The actual difference between the two is quite diminished compared to years past and seems to reduce more to how a collection of computers is used and not what it is.

5 comments

The big remaining one appears to be an unusually high speed interconnect. Infiniband, etc.
Yep, hetero multigpu fleet mixing high ram GPUs (40-80GB each on each A100) as multigpus w smaller (ex: ~12-16 GB T4s) nodes, w crazy interconnects locally (nvlink) and across nodes. And storage gets fun as well, like parallel SSD arrays for 100GB+/s combined per node. Then whatever legacy+hybrid CPU stuff. Ex: for stuff like PCIe, new generations that ~10x the bandwidth you'd see in a gamer box, and like 1-2 per GPU. Varies a lot for say log mining vs NN training, and even for diff NNs. Ex: Graph NNs end up needing more balanced CPU side.

Saturating a box with 500+ GB GPU RAM is fun. Only our gov users ask us for help on that typically: most of our users are commercial nowadays, but with much smaller/scaled down GPU rigs. I think that'll change as the fintechs keep improving and software gets easier, but they are still not there (outside of niches). Working on it :)

(If you like writing shaders, we are hiring :D )

> What is the difference between “a supercomputer” and “a bunch of racks of computers”?

In addition to the other responses, I like pointing people to this talk[1] by Jeff Hammond for a comprehensive answer to this question (you can skip to the 11:15 timestamp).

[1] https://uchicago.hosted.panopto.com/Panopto/Pages/Embed.aspx...

That talk is from 2009 though.
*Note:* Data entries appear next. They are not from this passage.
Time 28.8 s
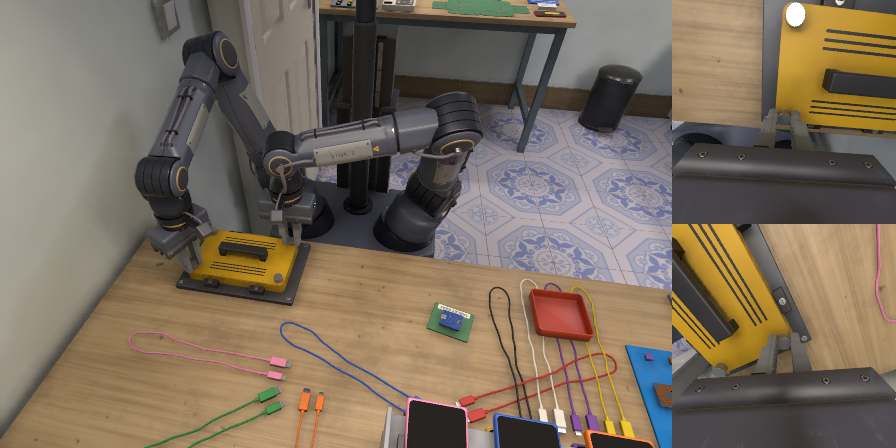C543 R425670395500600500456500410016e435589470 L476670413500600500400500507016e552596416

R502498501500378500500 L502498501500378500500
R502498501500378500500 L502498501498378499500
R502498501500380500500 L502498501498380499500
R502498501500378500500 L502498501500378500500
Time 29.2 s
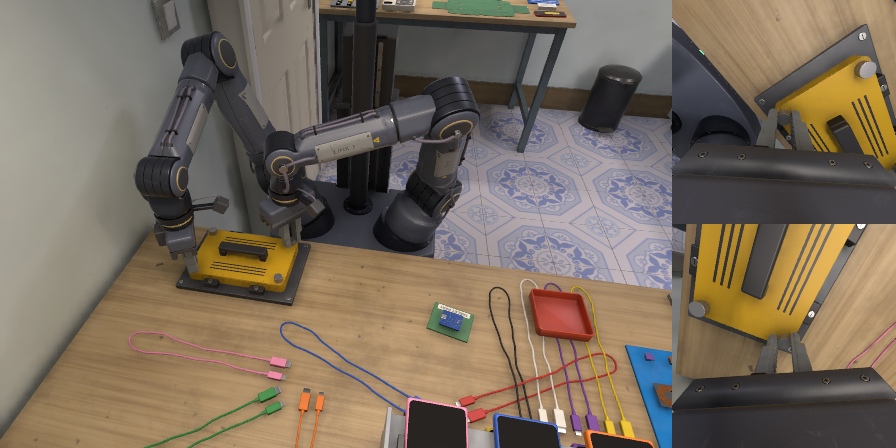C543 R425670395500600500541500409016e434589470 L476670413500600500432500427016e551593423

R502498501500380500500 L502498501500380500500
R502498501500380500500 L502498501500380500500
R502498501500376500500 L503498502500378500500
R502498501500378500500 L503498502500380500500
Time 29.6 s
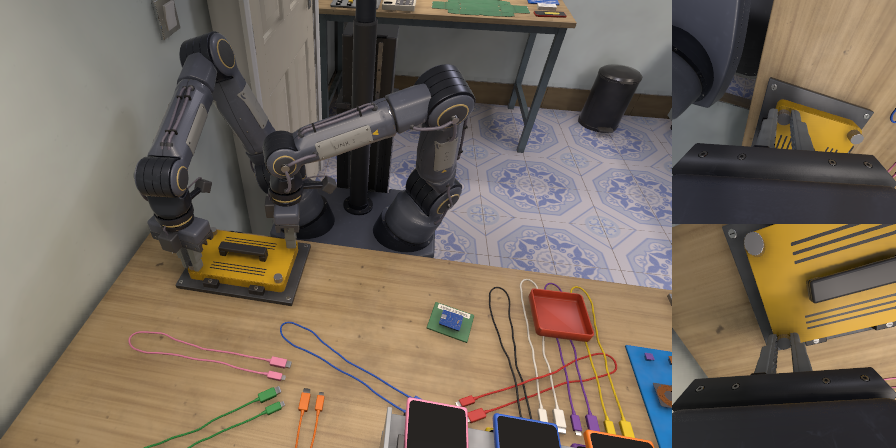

Nowadays companies regularly run jobs on commercial data centers which can include thousands of GPU cores, Infiniband networking and other specialized equipment. One can make a pretty valid case that we are approaching the ability to make an ad-hoc supercomputer for yourself from the GCP console.
This talk was from April 2021. 2009 is the year he got his PhD[2].

[2] https://jeffhammond.github.io/

It's all about the distributed filesystems made from big arrays of fast fast disks, and the massive I/O backplane to the storage system and between nodes.
This is a shared memory cluster. That is, there is some level of RDMA over a networking fabric.
I’d say mainly networking bandwidth.